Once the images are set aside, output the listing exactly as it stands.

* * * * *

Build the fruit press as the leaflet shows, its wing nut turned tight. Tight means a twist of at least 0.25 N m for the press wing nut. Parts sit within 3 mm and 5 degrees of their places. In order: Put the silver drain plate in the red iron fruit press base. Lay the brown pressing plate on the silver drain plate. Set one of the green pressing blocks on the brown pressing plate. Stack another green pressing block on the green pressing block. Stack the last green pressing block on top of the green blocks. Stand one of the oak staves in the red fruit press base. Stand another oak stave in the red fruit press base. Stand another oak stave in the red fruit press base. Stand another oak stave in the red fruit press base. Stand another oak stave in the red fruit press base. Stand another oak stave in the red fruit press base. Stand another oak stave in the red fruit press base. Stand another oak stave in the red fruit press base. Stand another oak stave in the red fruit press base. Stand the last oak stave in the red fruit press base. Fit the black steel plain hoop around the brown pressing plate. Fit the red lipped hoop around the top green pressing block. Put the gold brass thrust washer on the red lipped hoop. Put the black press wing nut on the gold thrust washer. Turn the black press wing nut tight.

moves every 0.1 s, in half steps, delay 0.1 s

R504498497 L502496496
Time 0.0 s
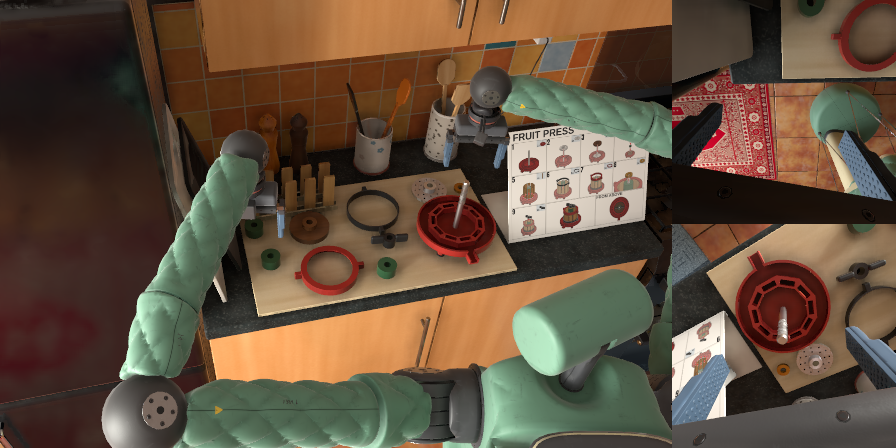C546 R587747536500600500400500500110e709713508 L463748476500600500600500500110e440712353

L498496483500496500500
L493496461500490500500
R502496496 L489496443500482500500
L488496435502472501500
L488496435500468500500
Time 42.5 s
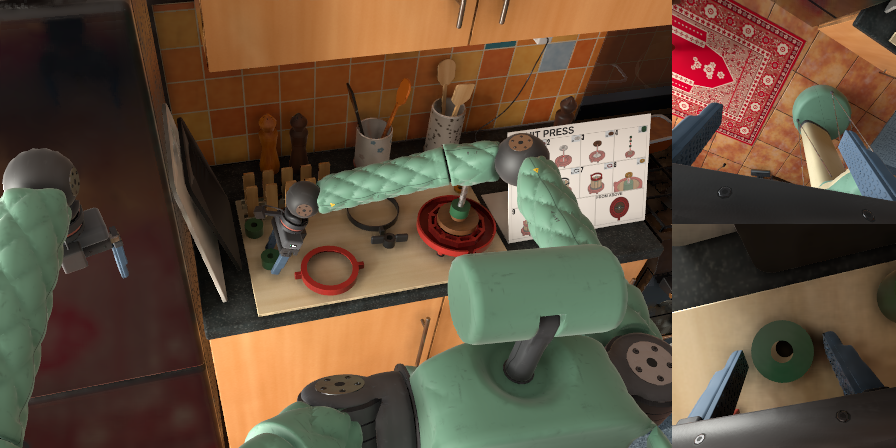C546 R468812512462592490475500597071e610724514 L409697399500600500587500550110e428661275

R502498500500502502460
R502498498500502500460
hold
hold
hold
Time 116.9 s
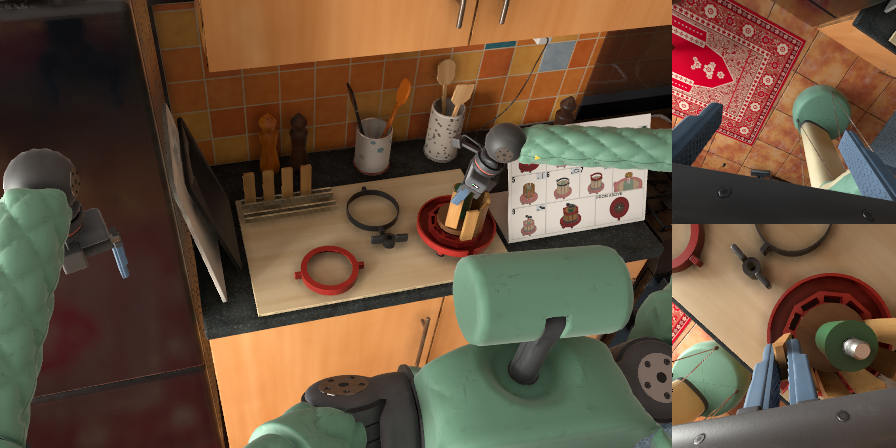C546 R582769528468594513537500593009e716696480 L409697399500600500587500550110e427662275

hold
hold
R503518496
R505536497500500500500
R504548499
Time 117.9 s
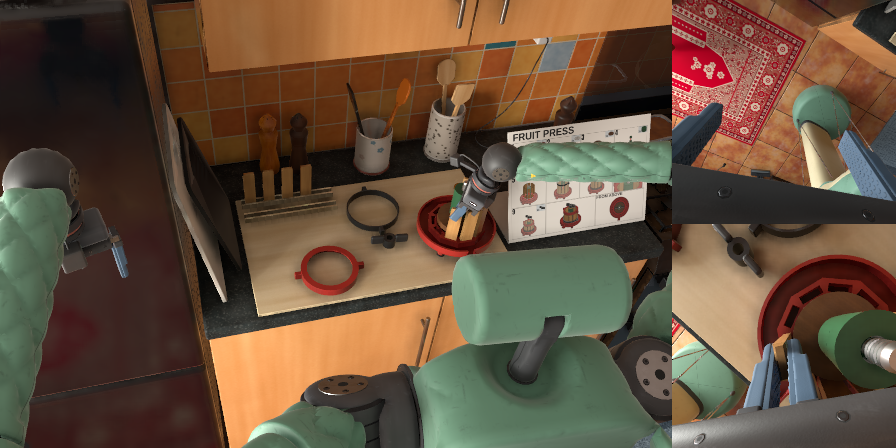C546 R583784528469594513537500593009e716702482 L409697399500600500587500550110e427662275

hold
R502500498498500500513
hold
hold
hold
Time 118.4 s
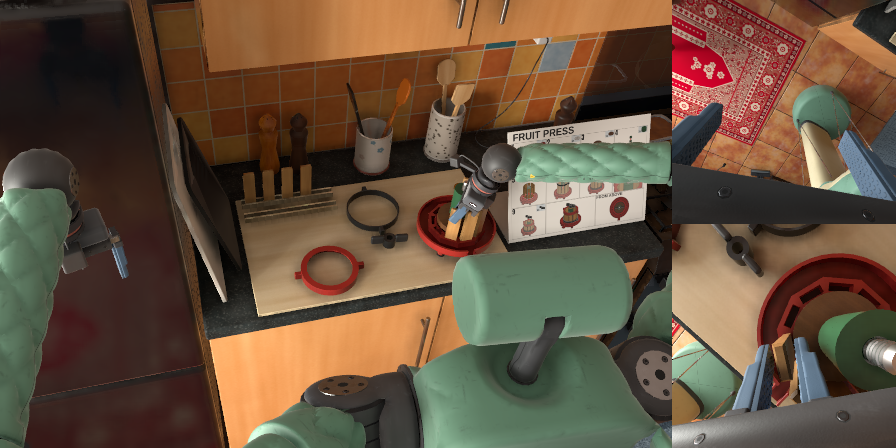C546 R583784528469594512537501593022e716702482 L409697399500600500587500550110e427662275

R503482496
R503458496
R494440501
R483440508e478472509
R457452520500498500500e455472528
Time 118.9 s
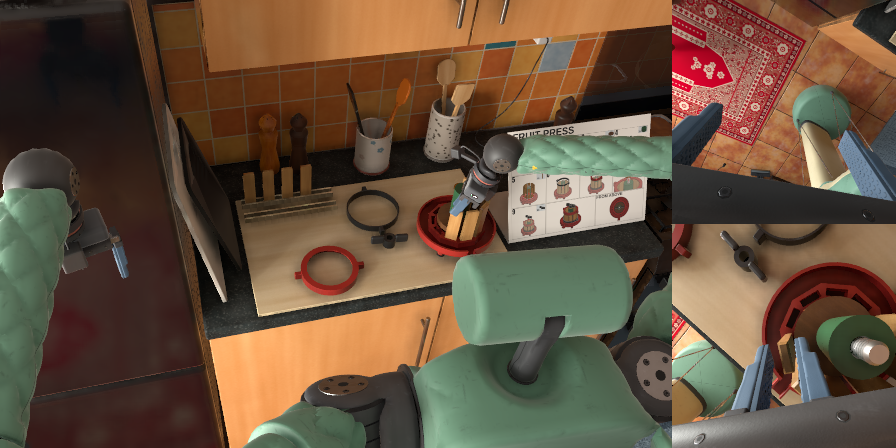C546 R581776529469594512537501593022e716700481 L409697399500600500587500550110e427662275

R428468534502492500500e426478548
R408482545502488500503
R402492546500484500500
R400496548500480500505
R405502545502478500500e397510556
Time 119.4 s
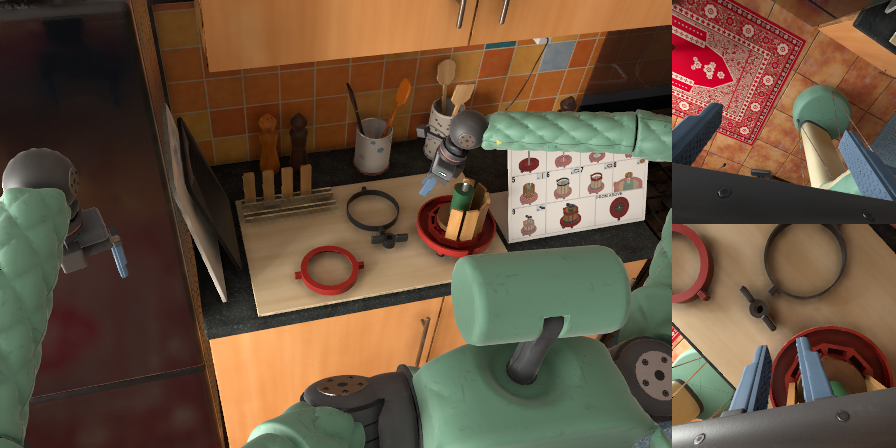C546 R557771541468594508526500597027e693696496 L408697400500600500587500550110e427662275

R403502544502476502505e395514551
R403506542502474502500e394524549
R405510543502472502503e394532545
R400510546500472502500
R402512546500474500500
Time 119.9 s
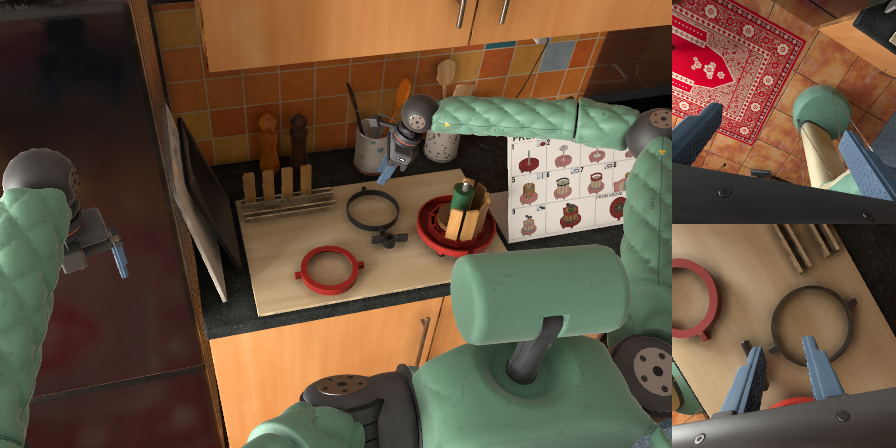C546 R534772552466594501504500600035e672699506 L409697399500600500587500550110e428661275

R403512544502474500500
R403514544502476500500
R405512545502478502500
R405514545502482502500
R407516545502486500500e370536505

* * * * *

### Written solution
Build the fruit press as the leaflet shows, its wing nut turned tight. Tight means a twist of at least 0.25 N m for the press wing nut. Parts sit within 3 mm and 5 degrees of their places. In order: Put the silver drain plate in the red iron fruit press base. Lay the brown pressing plate on the silver drain plate. Set one of the green pressing blocks on the brown pressing plate. Stack another green pressing block on the green pressing block. Stack the last green pressing block on top of the green blocks. Stand one of the oak staves in the red fruit press base. Stand another oak stave in the red fruit press base. Stand another oak stave in the red fruit press base. Stand another oak stave in the red fruit press base. Stand another oak stave in the red fruit press base. Stand another oak stave in the red fruit press base. Stand another oak stave in the red fruit press base. Stand another oak stave in the red fruit press base. Stand another oak stave in the red fruit press base. Stand the last oak stave in the red fruit press base. Fit the black steel plain hoop around the brown pressing plate. Fit the red lipped hoop around the top green pressing block. Put the gold brass thrust washer on the red lipped hoop. Put the black press wing nut on the gold thrust washer. Turn the black press wing nut tight.

moves every 0.1 s, in half steps, delay 0.1 s

R504498497 L502496496
Time 0.0 s
C546 R587747536500600500400500500110e709713508 L463748476500600500600500500110e440712353

L498496483500496500500
L493496461500490500500
R502496496 L489496443500482500500
L488496435502472501500
L488496435500468500500
Time 42.5 s
C546 R468812512462592490475500597071e610724514 L409697399500600500587500550110e428661275

R502498500500502502460
R502498498500502500460
hold
hold
hold
Time 116.9 s
C546 R582769528468594513537500593009e716696480 L409697399500600500587500550110e427662275

hold
hold
R503518496
R505536497500500500500
R504548499
Time 117.9 s
C546 R583784528469594513537500593009e716702482 L409697399500600500587500550110e427662275

hold
R502500498498500500513
hold
hold
hold
Time 118.4 s
C546 R583784528469594512537501593022e716702482 L409697399500600500587500550110e427662275

R503482496
R503458496
R494440501
R483440508e478472509
R457452520500498500500e455472528
Time 118.9 s
C546 R581776529469594512537501593022e716700481 L409697399500600500587500550110e427662275

R428468534502492500500e426478548
R408482545502488500503
R402492546500484500500
R400496548500480500505
R405502545502478500500e397510556
Time 119.4 s
C546 R557771541468594508526500597027e693696496 L408697400500600500587500550110e427662275

R403502544502476502505e395514551
R403506542502474502500e394524549
R405510543502472502503e394532545
R400510546500472502500
R402512546500474500500
Time 119.9 s
C546 R534772552466594501504500600035e672699506 L409697399500600500587500550110e428661275

R403512544502474500500
R403514544502476500500
R405512545502478502500
R405514545502482502500
R407516545502486500500e370536505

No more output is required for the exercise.